Un viaje entre Sanlúcar de Guadiana y Alcoutim por la memoria de Al-Ándalus y Portugal
Hay lugares que se visitan y otros que nos transportan de una época a otra, hasta el punto de dejar de sentirnos simples viajeros para convertirnos en testigos de una historia que sigue respirando entre las piedras, las fortalezas y el curso de un río.
Mi recorrido por Sanlúcar de Guadiana, en España, y Alcoutim, en Portugal, fue precisamente uno de esos viajes. Allí comprendí que el Guadiana nunca fue únicamente una frontera natural entre dos países, sino el hilo invisible que ha unido civilizaciones, pueblos y culturas durante más de dos mil años.

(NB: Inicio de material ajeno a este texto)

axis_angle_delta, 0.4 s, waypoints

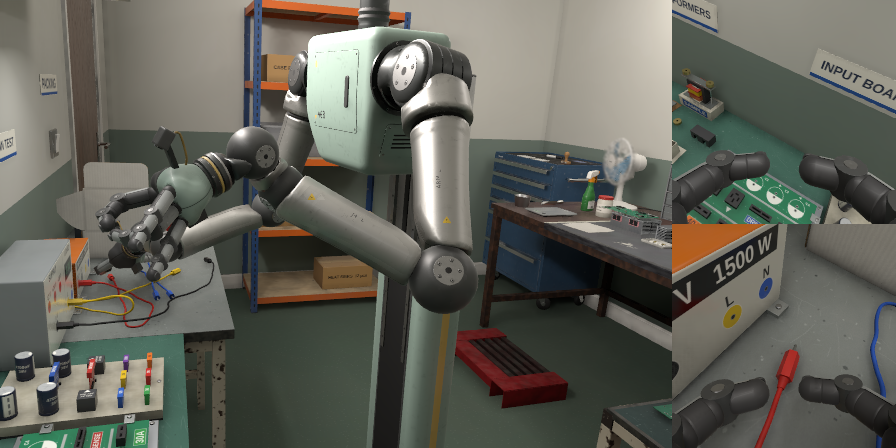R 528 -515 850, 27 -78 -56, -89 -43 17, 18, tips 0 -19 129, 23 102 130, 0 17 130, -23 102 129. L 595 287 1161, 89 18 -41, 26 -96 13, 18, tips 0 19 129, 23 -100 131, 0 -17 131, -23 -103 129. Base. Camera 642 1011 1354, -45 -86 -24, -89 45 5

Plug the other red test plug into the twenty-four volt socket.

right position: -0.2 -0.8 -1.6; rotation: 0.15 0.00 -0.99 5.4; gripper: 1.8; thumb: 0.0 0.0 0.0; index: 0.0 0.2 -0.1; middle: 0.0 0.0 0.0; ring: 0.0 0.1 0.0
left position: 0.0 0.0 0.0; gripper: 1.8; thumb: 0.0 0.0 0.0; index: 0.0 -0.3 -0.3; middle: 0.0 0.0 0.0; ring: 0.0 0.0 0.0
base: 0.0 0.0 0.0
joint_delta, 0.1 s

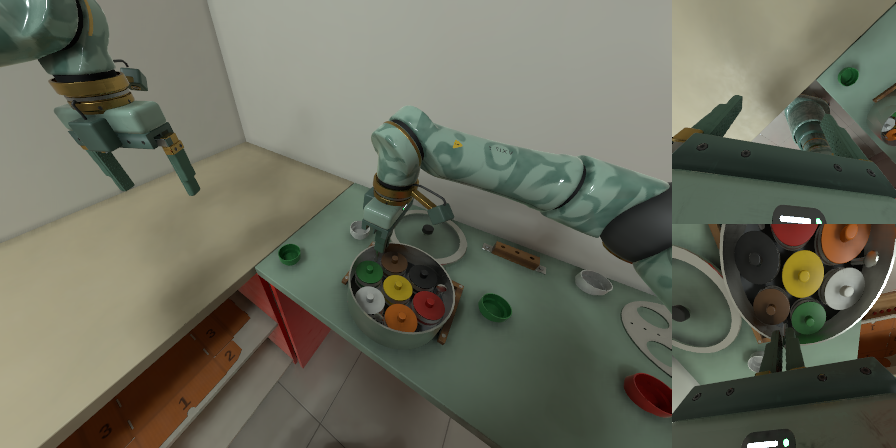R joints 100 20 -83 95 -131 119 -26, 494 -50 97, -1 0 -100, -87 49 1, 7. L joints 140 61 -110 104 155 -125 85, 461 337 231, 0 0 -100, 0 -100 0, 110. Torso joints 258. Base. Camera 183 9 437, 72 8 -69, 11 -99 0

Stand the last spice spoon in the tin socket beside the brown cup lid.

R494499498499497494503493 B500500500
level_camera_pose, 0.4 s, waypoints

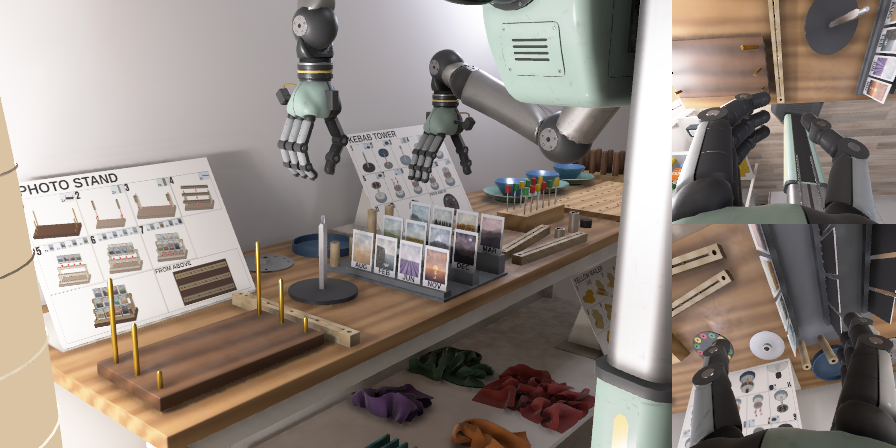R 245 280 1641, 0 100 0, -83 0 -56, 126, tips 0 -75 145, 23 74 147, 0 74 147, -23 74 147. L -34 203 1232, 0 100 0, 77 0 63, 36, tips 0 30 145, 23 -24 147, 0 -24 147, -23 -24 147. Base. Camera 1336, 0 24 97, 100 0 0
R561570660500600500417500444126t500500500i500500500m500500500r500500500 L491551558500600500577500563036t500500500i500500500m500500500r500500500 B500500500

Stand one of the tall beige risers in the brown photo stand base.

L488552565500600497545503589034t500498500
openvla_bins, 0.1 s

Con el paso del tiempo he llegado a la conclusión de que las ciudades no se miden por el número de sus habitantes ni por la amplitud de sus avenidas, sino por la memoria que conservan. Hay pequeñas localidades capaces de albergar más historia que muchas grandes capitales.
Eso fue exactamente lo que encontré al detenerme frente al Guadiana, cuyas aguas tranquilas apenas dejan entrever que han sido testigo de guerras, rutas comerciales, conquistas y encuentros entre pueblos desde la Antigüedad.

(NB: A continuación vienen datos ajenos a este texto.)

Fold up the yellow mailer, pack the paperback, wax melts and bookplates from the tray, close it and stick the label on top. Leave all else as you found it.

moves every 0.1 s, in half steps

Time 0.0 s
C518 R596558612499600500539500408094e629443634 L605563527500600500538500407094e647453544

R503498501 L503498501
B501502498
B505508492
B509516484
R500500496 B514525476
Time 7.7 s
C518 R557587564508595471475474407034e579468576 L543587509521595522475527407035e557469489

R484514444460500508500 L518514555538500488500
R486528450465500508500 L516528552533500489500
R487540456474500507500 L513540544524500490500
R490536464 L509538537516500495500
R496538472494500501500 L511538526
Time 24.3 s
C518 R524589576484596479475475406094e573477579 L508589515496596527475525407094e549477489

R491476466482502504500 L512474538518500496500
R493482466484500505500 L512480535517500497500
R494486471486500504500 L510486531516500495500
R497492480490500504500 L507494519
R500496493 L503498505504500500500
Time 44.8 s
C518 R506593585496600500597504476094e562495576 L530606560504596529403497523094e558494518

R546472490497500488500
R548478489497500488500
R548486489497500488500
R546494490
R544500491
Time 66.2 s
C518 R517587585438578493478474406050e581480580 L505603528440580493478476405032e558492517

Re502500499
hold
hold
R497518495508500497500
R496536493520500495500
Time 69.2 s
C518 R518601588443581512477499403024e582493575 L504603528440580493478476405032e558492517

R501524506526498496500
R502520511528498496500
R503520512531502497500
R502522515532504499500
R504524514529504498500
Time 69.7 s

Llegué a Sanlúcar de Guadiana en una luminosa mañana de verano. El pueblo aparecía escalonado sobre la ladera de una colina, con sus fachadas blancas brillando bajo el sol andaluz y sus estrechas calles ascendiendo lentamente hacia la parte alta del municipio, como si condujeran al visitante hacia un relato aún por descubrir.
Abajo, el río seguía su curso con una serenidad casi desconcertante, ajeno al paso de los siglos y a los cambios políticos que transformaron una y otra vez sus orillas.
Lo primero que llamó mi atención fue la extraordinaria cercanía entre ambas riberas. Desde el paseo fluvial de Sanlúcar podía contemplar con absoluta nitidez las casas blancas de Alcoutim, al otro lado del agua.
La distancia era tan corta que por momentos resultaba difícil creer que entre ambos pueblos existieran dos Estados diferentes.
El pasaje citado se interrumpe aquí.